Clayton Kershaw (SP - LAD) - Kershaw opened his season in the best way possible on Wednesday, throwing 7 perfect innings with 13 K's (11 on his slider) before being pulled after 80 pitches, 20 of which were swinging strikes. He was as dominant as could be, but admitted that he had completely lost the feel for his slider by the 6th inning and agreed that the tank was about empty when he was pulled. I still feel that Kershaw is very likely to offer significant value from his ADP this season: in just about every category but ERA, 2021 was his best year in 4-5 seasons, but a poor strand rate bumped his ERA to a point that made some folks shy away from drafting him. I think they'll regret it.
Max Fried (SP - ATL) - Another April start for Max Fried ended with a less than flattering line, but for the second straight outing he was victimized by a number of hits that were generated by relatively weak contact. His exit velocity through two outings (incredibly small sample size, I know) is already lower than last season's, which was in the top decile of SPs, so there really does seem to be little to worry about. I'd absolutely be making inquiries about him in case his owner is panicking. If anything, I've been happy with what I've seen. The velo is up, the chase rate is up, and the control has been even better than usual.
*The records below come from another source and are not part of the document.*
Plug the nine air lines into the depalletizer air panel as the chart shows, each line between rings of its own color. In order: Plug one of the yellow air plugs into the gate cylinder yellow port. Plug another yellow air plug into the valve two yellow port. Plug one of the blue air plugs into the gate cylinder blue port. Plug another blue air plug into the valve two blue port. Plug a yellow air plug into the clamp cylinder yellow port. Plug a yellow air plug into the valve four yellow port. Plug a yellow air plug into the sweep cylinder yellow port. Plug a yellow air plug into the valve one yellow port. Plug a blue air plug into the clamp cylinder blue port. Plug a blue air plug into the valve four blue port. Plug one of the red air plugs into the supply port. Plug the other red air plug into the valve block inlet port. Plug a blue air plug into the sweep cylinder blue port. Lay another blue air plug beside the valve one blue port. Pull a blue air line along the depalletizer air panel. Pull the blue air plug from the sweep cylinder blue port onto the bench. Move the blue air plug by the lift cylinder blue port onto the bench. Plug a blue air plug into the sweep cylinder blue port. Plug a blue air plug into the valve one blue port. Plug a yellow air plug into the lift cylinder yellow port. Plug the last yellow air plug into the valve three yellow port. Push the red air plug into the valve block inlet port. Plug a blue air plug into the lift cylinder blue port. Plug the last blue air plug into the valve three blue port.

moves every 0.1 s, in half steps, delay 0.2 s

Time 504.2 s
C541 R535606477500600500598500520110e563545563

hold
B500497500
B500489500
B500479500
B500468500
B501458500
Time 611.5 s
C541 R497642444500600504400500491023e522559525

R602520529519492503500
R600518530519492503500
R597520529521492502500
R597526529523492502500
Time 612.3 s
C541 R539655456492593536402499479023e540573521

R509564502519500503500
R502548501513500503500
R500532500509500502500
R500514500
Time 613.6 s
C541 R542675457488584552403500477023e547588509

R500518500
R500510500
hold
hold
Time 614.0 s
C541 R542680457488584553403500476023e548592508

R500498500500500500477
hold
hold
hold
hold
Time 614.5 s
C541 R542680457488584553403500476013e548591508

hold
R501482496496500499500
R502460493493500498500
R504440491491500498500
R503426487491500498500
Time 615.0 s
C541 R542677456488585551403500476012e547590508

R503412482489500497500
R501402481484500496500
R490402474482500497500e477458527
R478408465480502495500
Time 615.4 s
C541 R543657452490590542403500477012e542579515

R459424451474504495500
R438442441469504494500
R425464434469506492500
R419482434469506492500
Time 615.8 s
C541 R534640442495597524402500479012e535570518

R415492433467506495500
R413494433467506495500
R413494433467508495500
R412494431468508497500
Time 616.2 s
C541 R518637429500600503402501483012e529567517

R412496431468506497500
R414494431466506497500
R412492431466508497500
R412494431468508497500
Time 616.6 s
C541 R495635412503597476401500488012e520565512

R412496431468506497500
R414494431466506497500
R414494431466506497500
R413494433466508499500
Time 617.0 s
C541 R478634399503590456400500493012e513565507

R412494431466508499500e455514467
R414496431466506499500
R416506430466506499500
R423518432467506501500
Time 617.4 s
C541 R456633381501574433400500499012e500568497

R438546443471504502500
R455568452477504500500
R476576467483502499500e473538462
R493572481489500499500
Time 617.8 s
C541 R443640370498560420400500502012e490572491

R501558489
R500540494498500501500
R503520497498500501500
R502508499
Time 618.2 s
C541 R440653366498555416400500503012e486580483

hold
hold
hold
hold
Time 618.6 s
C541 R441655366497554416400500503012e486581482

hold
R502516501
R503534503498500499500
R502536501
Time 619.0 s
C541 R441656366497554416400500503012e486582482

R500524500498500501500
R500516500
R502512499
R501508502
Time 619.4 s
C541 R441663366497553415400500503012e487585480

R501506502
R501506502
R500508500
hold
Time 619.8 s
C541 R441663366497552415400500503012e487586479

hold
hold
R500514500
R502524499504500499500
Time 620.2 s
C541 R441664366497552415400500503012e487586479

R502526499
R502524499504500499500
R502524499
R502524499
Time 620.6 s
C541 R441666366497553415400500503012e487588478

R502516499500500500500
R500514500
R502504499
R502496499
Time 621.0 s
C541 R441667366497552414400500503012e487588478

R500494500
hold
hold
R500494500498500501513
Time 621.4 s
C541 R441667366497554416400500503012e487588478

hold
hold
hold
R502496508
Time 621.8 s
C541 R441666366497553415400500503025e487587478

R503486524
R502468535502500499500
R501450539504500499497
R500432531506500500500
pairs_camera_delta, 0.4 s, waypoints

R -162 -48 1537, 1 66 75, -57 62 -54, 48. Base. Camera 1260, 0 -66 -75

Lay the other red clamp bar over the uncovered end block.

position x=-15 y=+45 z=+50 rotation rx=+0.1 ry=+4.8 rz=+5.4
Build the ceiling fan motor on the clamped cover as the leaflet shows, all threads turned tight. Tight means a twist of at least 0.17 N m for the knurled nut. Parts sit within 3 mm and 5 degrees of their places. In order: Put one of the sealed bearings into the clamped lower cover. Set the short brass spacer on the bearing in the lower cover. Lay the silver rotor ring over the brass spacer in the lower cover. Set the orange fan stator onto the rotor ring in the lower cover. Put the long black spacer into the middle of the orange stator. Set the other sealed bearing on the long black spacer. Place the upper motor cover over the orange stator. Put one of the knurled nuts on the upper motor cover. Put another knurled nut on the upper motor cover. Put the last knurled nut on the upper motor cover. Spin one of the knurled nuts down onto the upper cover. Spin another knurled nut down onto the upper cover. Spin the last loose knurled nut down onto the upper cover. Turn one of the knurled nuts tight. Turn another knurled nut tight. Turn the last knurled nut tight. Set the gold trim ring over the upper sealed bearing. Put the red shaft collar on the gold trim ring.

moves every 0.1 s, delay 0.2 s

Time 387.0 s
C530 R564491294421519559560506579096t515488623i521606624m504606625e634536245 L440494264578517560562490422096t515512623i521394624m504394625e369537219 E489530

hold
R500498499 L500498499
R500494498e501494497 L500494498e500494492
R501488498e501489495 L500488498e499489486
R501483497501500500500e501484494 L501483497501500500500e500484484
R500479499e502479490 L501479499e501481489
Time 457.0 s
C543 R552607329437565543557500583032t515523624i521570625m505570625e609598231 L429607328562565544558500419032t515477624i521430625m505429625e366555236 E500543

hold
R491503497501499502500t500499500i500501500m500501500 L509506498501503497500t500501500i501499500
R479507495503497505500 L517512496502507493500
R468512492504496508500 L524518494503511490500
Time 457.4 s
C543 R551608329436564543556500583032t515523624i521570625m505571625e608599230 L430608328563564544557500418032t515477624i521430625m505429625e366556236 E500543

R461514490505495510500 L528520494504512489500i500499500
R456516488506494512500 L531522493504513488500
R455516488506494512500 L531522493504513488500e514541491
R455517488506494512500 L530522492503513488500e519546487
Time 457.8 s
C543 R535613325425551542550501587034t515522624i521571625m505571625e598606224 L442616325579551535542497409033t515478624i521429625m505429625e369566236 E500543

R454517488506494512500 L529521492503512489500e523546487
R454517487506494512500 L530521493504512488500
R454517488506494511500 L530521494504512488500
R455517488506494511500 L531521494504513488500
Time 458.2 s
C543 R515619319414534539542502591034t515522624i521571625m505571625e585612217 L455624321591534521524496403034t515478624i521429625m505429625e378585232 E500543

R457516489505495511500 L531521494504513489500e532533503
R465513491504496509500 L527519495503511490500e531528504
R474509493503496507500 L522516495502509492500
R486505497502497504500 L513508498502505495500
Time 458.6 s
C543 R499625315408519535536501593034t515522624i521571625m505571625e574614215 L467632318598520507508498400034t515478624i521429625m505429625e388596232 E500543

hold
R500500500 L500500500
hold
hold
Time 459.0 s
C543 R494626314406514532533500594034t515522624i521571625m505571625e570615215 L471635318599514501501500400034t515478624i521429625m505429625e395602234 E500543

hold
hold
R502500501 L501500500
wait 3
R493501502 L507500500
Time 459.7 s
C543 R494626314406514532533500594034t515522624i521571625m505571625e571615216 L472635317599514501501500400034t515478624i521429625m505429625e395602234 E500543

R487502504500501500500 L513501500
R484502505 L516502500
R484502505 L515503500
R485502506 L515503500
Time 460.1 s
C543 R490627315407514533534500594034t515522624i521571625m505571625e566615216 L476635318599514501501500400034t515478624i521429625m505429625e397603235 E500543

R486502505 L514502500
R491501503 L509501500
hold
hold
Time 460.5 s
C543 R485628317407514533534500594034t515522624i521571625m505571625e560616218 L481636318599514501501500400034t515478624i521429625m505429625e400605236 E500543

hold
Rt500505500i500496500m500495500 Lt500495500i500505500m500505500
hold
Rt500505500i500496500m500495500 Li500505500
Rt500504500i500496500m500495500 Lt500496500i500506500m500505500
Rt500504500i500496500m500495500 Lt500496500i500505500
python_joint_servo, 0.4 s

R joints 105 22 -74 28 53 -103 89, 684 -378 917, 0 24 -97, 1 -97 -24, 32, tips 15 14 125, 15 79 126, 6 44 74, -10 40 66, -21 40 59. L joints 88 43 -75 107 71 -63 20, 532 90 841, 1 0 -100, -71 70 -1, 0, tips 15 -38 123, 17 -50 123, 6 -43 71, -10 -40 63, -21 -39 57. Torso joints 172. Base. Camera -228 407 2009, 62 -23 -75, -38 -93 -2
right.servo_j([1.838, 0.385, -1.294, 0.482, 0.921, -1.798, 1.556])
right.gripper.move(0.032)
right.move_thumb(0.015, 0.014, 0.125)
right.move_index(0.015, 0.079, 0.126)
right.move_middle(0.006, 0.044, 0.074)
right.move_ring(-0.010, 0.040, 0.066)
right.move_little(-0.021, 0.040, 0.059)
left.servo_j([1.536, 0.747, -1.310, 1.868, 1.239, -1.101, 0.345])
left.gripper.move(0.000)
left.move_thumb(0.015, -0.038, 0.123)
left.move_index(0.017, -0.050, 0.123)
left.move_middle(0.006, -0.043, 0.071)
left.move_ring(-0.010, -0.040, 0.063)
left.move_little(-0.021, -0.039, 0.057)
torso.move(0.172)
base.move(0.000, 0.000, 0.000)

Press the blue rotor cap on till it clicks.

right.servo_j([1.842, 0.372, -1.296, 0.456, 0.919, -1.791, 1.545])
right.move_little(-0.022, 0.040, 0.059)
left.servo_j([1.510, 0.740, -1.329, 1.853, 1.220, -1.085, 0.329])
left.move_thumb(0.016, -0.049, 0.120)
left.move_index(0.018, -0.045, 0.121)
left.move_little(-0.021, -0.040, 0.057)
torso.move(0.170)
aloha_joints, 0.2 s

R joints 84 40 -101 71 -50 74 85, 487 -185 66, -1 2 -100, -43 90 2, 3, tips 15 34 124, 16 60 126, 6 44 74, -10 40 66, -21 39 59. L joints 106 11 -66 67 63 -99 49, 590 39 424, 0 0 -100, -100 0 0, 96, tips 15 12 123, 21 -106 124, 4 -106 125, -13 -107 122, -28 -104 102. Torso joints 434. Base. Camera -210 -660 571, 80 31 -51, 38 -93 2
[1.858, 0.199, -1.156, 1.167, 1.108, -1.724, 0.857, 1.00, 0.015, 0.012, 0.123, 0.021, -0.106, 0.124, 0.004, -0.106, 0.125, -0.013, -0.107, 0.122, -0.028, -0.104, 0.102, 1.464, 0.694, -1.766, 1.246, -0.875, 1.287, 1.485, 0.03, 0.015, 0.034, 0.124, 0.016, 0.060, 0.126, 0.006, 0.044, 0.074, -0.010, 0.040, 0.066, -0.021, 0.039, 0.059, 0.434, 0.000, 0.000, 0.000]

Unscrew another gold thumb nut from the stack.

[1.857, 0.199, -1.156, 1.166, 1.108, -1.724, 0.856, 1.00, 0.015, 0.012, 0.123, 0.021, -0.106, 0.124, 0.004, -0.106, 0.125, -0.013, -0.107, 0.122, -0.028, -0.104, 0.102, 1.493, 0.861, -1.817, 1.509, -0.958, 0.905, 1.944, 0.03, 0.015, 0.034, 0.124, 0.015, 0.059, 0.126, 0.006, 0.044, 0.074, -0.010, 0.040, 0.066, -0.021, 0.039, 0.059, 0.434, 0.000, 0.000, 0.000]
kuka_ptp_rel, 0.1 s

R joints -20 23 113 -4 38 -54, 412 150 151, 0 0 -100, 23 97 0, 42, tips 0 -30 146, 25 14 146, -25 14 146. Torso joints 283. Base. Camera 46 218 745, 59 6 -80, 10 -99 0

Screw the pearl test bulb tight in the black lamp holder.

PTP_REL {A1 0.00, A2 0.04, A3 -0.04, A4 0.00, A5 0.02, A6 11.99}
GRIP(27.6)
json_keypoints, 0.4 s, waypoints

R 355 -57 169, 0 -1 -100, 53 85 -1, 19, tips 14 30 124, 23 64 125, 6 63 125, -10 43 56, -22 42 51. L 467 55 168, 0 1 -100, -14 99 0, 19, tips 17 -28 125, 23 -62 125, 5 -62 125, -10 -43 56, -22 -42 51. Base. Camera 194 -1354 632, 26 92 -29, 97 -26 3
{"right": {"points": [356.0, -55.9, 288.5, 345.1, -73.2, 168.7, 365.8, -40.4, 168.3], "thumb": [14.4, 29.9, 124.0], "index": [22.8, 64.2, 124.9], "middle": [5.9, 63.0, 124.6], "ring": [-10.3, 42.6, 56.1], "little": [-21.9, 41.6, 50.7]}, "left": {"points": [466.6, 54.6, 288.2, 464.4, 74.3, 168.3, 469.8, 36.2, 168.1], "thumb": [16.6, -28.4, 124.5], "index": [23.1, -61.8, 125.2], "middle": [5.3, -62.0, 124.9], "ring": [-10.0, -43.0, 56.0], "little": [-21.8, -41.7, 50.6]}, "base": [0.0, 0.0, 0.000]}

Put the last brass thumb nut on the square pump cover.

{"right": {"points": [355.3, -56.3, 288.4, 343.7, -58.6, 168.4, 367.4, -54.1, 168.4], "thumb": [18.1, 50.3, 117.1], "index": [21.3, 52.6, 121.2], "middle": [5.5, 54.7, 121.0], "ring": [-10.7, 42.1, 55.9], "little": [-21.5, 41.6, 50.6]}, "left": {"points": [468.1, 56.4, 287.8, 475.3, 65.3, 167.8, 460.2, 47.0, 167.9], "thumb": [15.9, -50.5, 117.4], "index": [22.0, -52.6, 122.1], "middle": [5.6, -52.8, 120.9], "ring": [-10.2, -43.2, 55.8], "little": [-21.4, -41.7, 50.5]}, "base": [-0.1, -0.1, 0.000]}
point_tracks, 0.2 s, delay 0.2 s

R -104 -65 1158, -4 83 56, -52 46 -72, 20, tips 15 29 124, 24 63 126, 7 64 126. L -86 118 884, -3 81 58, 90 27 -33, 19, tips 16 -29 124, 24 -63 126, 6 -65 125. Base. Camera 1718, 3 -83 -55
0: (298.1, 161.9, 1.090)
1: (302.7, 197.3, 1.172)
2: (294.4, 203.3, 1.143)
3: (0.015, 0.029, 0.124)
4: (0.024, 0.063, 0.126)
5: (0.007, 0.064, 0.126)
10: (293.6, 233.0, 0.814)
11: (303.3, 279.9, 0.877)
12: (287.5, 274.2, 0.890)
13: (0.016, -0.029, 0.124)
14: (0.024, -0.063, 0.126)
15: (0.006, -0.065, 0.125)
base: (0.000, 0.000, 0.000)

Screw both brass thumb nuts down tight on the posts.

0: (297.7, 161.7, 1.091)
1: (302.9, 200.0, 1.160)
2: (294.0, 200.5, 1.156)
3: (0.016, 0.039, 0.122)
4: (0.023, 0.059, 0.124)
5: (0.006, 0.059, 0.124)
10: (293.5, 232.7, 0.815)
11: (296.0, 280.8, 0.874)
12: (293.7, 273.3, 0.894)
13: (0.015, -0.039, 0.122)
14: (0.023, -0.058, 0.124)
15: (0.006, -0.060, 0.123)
Shane McClanahan (SP - TB) - McClanahan was a little bit wild on Wednesday and made one mistake after a bit of that wildness, so he did allow 3 runs in just 4 2/3 IP, but the 8 K's give you an idea of just how dominant this kid can be. He has struck out 15 over 9 innings in his first two starts of the year, and if I had one quibble it is that he is still trying to figure out how to be more efficient and pitch deeper into games. He threw 85 pitches to get through those 4 2/3 innings Wednesday, and even when he is fully built up that won't get him much past 5 innings. He may end up being a 5-6 inning starter but that's OK....the list of guys that can reliably pitch 7 innings or more is extremely small. I still believe he has ace-level upside, and that can't be said about many young pitchers, and for me he's already a top-30 SP.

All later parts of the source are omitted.